Legay等研究發現桉樹R2R3-MYB家族轉錄因子EgMYB1負調控擬南芥、楊樹次生細胞壁的形成[26]。楊樹MYB家族轉錄因子PtrMYB3、PtrMYB20、MYB189參與調控次生壁生物合成[27～29]。Cho等研究表明在小黑楊和擬南芥中過表達毛果楊R2R3-MYB家族轉錄因子PtrMYB119可促進花青素積累[30]。Fang研究表明在擬南芥中過表達楊樹R2R3-MYB家族轉錄因子PtrSSR1提高了其鹽脅迫耐受性，鹽脅迫耐受的提高與擬南芥LRE和ABA信號的調控相關[31]。Peng等研究發現麻風樹轉錄因子JcMYB2參與生長調控、發育和脅迫耐受[32]。Ruan等轉錄組分析預測299個木薯MeMYB基因，其中150個基因屬于R2R3-MYB家族，利用RNA干擾技術(RNAi)獲得MeMYB2-RNAi突變體木薯，R2R3-MYB家族轉錄因子MeMYB2沉默可提高轉基因木薯的干旱和冷脅迫耐受性[33]。AtMYB124(FLP)和AtMYB88在非生物脅迫反應和雌性生殖發育過程中發揮作用[34～35]。Xie等研究發現，與野生型相比，flp-1myb88雙突變擬南芥植株更易受到干旱和鹽脅迫的影響，全基因組表達分析表明，在正常生長條件下，脅迫反應基因如WRKY40、ERF6、ZAT10、ZAT12、DREB2A在flp-1myb88雙突變體中下調[34]。推測HbMYB88可能參與橡膠樹抗旱等逆境反應及雌性生殖發育過程。通過qRT-PCR可知，HbMYB88在橡膠樹根、莖、樹皮、葉片和膠乳中均有所表達，在莖中表達量最高，除了在莖和花中，在其他組織中相對表達量極低。根據HbMYB88基因在各個組織中的表達程度，表明其在莖中比在其他組織中發揮著更重要的作用。在不同激素處理中，ABA和H2O2處理后HbMYB88基因顯著上調10 h時達到最高，為處理前的10倍左右。ABA、H2O2和ETH處理后整體呈上調趨勢且均在10 h達到最高點，之后下調。
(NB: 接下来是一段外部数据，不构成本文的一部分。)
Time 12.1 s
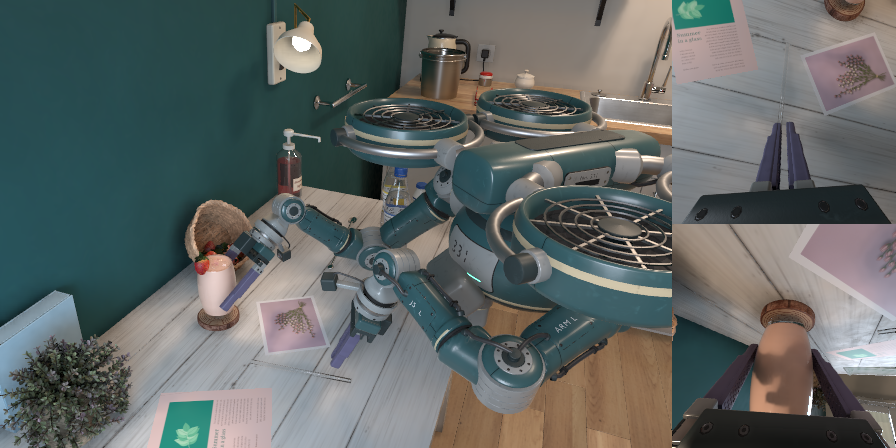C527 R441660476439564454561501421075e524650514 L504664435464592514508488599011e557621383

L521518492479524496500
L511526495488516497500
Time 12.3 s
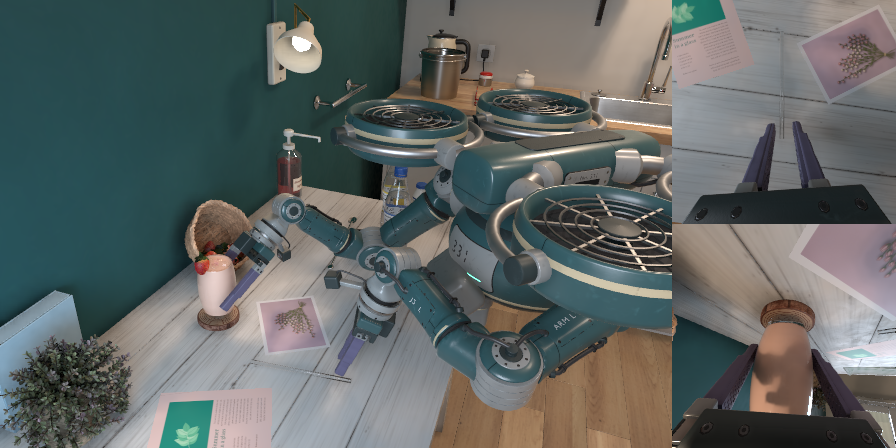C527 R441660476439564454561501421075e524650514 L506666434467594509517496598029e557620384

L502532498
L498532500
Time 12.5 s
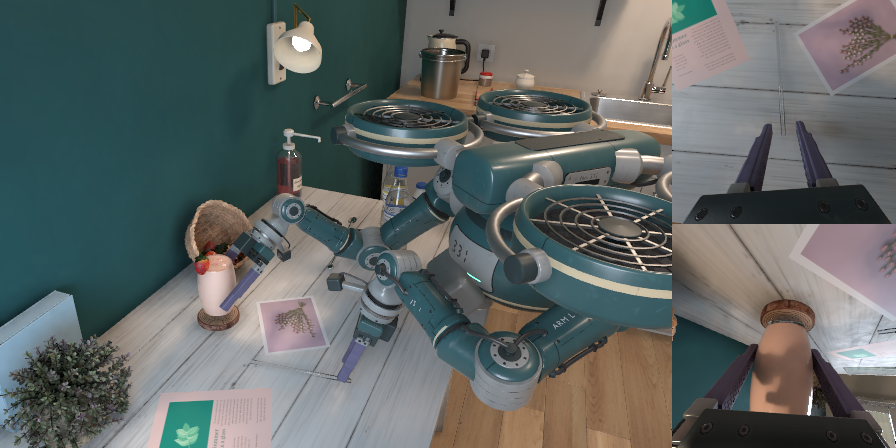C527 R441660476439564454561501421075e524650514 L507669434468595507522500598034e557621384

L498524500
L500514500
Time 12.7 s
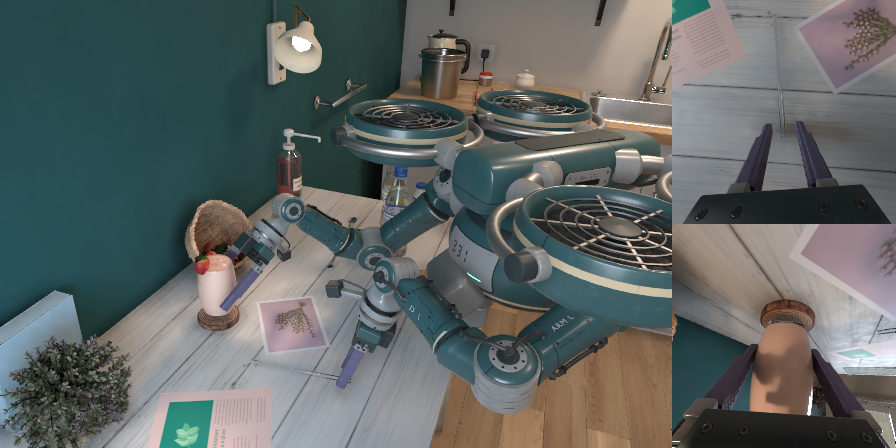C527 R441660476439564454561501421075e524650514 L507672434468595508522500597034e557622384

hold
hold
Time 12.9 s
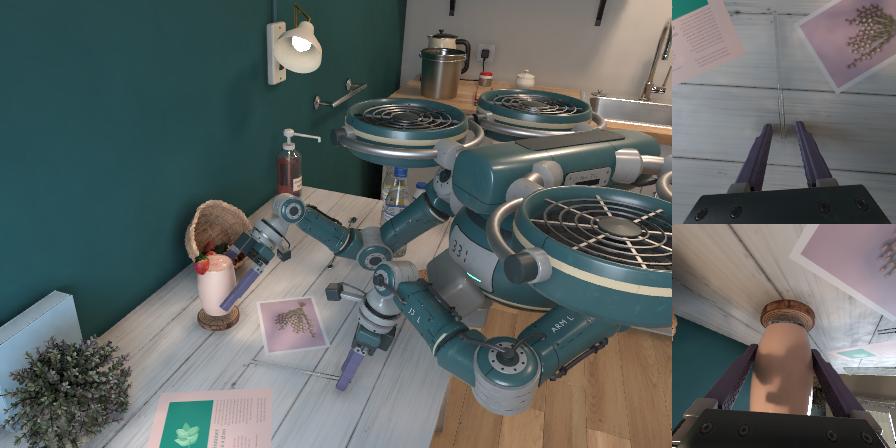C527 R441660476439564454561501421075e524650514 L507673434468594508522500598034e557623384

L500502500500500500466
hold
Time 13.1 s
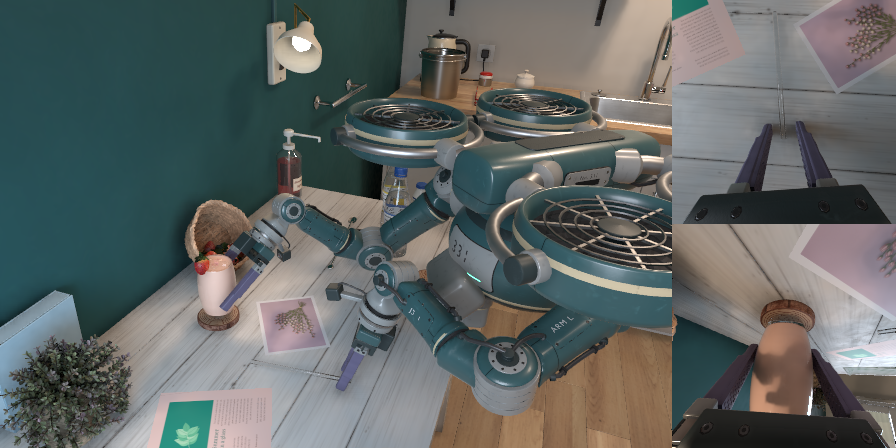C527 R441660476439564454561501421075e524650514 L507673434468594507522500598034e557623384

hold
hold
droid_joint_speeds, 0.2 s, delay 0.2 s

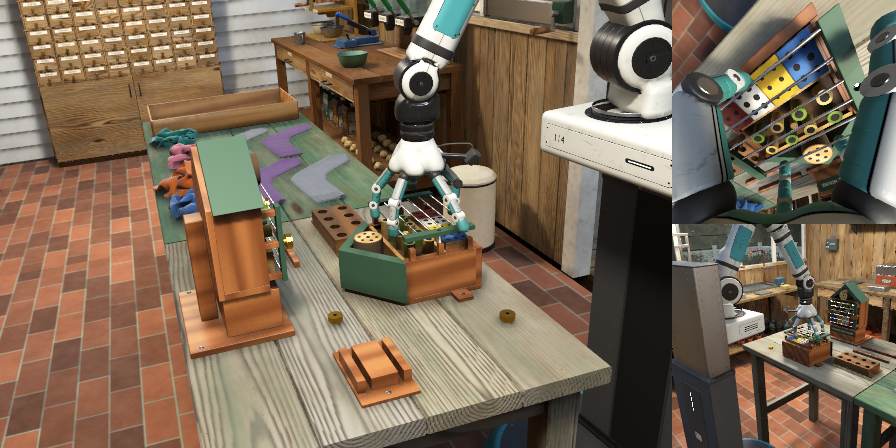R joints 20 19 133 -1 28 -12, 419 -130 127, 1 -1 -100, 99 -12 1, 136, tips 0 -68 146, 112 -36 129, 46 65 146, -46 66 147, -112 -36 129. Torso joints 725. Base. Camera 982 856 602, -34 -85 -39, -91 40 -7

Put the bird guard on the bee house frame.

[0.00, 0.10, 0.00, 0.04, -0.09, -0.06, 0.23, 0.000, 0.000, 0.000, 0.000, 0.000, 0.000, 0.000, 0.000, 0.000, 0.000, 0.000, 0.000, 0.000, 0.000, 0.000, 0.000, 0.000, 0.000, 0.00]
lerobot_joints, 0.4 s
ABA是植物逆境激素，與多種逆境響應相關，在植物受到脅迫時能快速積累[36]。ABA在植物生長發育中具有廣泛的功能，但其主要功能是調節植物的水分平衡和滲透脅迫耐受[37]。圖6可知在干旱及乙烯利處理下HbMYB88最高相對表達量1.4倍左右，然而在ABA處理下其最高相對表達量10倍左右，推測HbMYB88可能屬于依賴ABA途徑的轉錄因子，通過結合相應的順式作用元件進而調控下游干旱相關基因的表達。H2O2涉及植物細胞防御基因表達調控相關的多種信號通路，調控植物的生長發育、參與氣孔運動等。植物體內形成了復雜、有效的氧化應激機制以減輕和防止H2O2的毒害進而維持ROS平衡。AtMYB124和AtMYB88參與了擬南芥氣孔細胞的后期分裂過程[14]。ABA是H2O2合成過程中的一個重要信號分子，通過與其他植物激素的相互作用來抑制MAPK級聯[38]。在干旱脅迫下，鈣依賴蛋白激酶(CPK8)通過CAT3(CPK8相互作用蛋白)參與了ABA介導的氣孔調控。cpk8和cat3植株的CAT活性降低，H2O2積累增加[39]。H2O2參與ETH等植物生長調節劑的信號傳遞[40]。ABA和H2O2處理下HbMYB88最高相對表達量大約都是10倍左右而干旱脅迫下僅為1.4倍左右(圖6)，因此推測HbMYB88和干旱脅迫無直接關系，HbMYB88通過其他途徑間接調控干旱等逆境，HbMYB88可能依賴ABA途徑調控干旱等逆境響應。

本研究通過生物信息學預測分析基因的相關信息和熒光定量PCR技術分析了HbMYB88在不同組織和不同激素處理下的表達情況，發現HbMYB88與橡膠樹抗旱等逆境響應有關，為進一步闡明其結構和功能打下基礎。